Keto Mocha Chocolate Chip Cupcake
These tasty keto Mocha Chocolate Chip Cupcakes are easy to make, fun to eat, and totally keto! A perfect afternoon snack or a treat when you’re on the go.
The best part of Keto desserts is that they are very nutrient-dense because of their focus on healthy fats, quality protein, and no sugar. Those are the bites that count, even if they're dessert.The ketogenic diet may help promote weight loss in several ways, including boosting metabolism and reducing hunger-stimulating hormones.
Depending on the brand of sugar free chocolate chips used, each cupcake has just under 5 net carbs! It’s a win win of a recipe all around.
1 teaspoon Javy Coffee Concentrate
- 1 cup almond flour
- 2 full tablespoons coconut flour
- 1 teaspoons baking powder
- 1/2 cup stevia extract powder
- 1 teaspoon pure vanilla extract
- 2 large eggs
- 3/4 cup almond milk
- 1/2 stick salted grass fed butter, melted
- 3/4 cup sugar free chocolate chips
- 250 ml of cream
- 1 tbsp cocoa powder
- 1 tsp Javy Coffee Concentrate
- ½ cup Monk fruit baking blend
For the frosting:
Preheat oven to 350° use a silicone muffin pan, or line a muffin tin with paper muffin cups.
To a large mixing bowl, add the almond flour, coconut flour, Stevia, and baking powder. Whisk to combine, making sure that the baking powder is well blended and not clumped.

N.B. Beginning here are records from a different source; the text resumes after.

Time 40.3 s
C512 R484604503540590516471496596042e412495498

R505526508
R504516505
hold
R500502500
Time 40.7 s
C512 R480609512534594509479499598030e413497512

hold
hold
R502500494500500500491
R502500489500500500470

Pour the wet ingredients into the dry ingredients, mixing as you pour. Start by adding the coffee extract then vanilla extract, following by the almond milk, melted butter and eggs. Mix until well combined.
Stir in chocolate chips, saving some to sprinkle on top of the cupcakes.

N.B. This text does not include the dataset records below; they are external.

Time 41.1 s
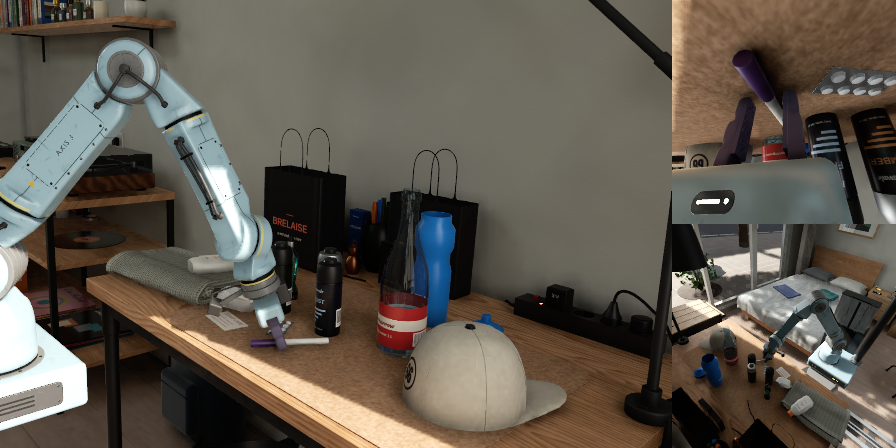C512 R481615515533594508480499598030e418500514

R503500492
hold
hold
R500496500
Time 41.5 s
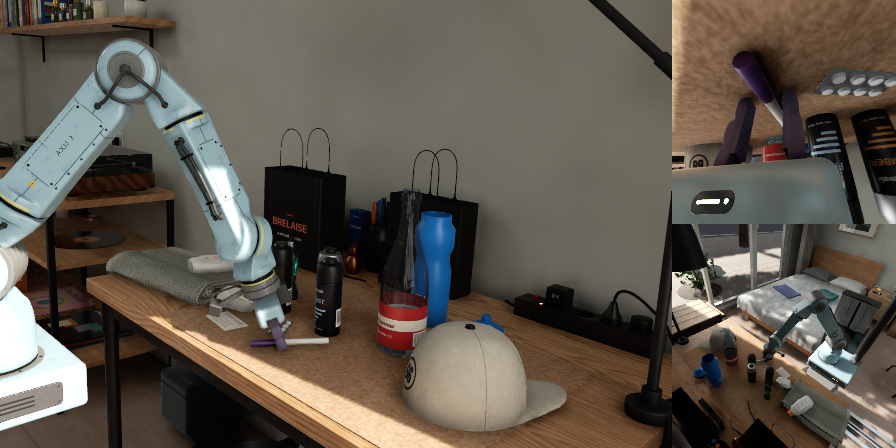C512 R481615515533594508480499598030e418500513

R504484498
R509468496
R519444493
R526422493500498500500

Spoon mixture into prepared muffin cups. Top with remaining chocolate chips.
Bake for 20 minutes or until the tops are firm. Allow cupcakes to cool in the tin, on top of a cooling rack.
To make the frosting, mix all the ingredients until they are fully combined, we recommend adding the monk fruit slowly and mixing as you pour it.